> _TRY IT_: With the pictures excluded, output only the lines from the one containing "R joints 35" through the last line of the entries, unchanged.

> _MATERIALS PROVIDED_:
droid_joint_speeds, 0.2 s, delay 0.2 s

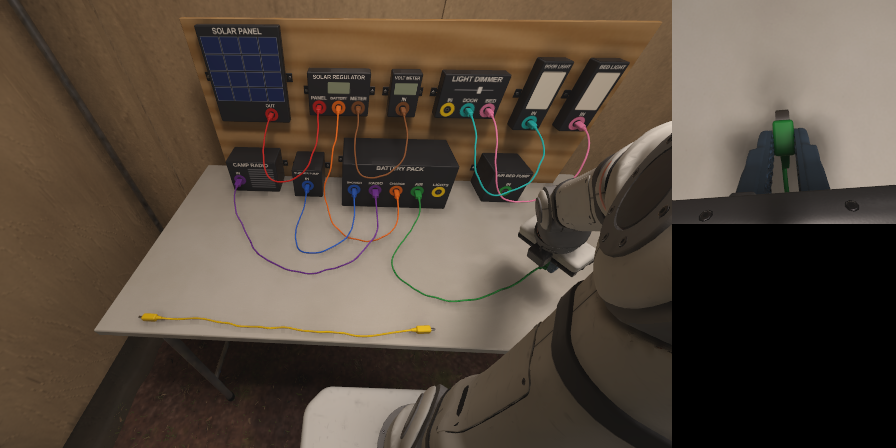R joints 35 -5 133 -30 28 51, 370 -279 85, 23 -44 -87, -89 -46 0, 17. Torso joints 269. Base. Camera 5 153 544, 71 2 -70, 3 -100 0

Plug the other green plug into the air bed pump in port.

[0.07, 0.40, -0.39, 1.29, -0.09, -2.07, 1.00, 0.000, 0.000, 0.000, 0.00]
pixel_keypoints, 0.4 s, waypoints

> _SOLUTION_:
R joints 35 -5 133 -30 28 51, 370 -279 85, 23 -44 -87, -89 -46 0, 17. Torso joints 269. Base. Camera 5 153 544, 71 2 -70, 3 -100 0

Plug the other green plug into the air bed pump in port.

[0.07, 0.40, -0.39, 1.29, -0.09, -2.07, 1.00, 0.000, 0.000, 0.000, 0.00]
pixel_keypoints, 0.4 s, waypoints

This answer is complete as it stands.